Bekasi – jmpdnews.com
Polemik serius mencuat di Desa Sindangmulya, Kecamatan Cibarusah. Badan Permusyawaratan Desa (BPD) secara resmi mengungkap dugaan tidak transparannya pengelolaan Dana Desa oleh Kepala Desa setempat.
Melalui dua surat resmi yang telah dilayangkan sejak Maret hingga April 2026, BPD meminta sejumlah dokumen penting, mulai dari APBDes, kontrak proyek, hingga laporan realisasi anggaran dan hasil audit. Namun hingga saat ini, tidak ada satu pun dokumen yang diberikan.
LBH Arjuna menyoroti sikap tersebut sebagai indikasi serius adanya penghambatan fungsi pengawasan.

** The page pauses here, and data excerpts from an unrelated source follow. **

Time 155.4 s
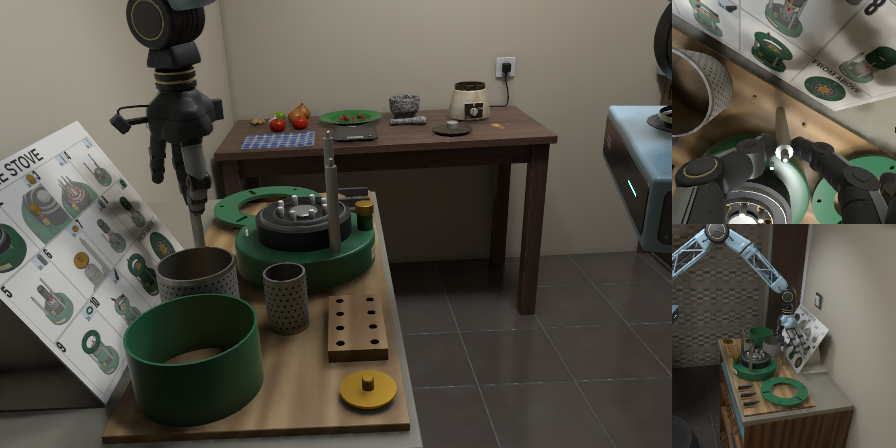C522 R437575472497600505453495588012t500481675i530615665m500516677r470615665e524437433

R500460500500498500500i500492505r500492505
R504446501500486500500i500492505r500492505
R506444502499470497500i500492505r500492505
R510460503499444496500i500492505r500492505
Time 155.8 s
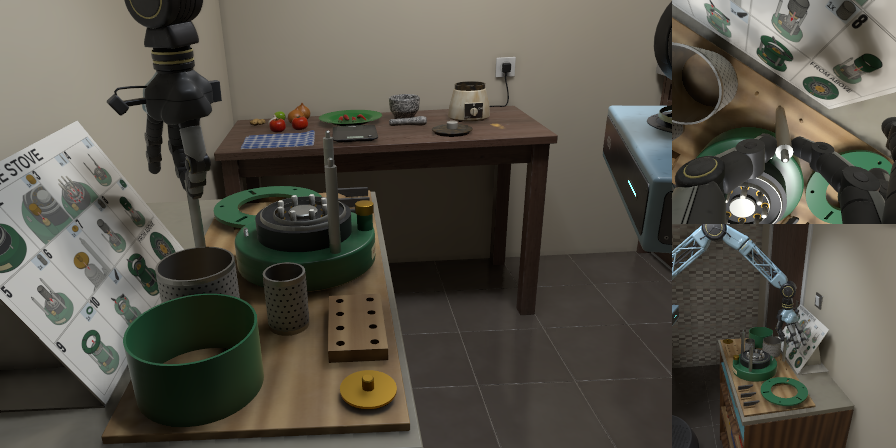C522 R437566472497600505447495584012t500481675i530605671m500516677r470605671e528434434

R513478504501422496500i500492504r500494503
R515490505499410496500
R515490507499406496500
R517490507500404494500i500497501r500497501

“Ini bukan sekadar keterlambatan administrasi. Ini sudah masuk dugaan penutupan informasi publik dan berpotensi mengarah pada penyimpangan anggaran,” tegas Direktur LBH Arjuna, Zuli Zulkipli, S.H.
Yang lebih mengkhawatirkan, dokumen yang diminta mencakup pengelolaan Dana Desa selama bertahun-tahun. Ketertutupan ini memunculkan pertanyaan besar:
Ada apa dengan Dana Desa Sindangmulya?
Perwakilan BPD Desa Lili Suheri menilai, transparansi adalah kewajiban, bukan pilihan. Ketika permintaan resmi lembaga pengawas desa diabaikan, maka patut diduga ada sesuatu yang disembunyikan.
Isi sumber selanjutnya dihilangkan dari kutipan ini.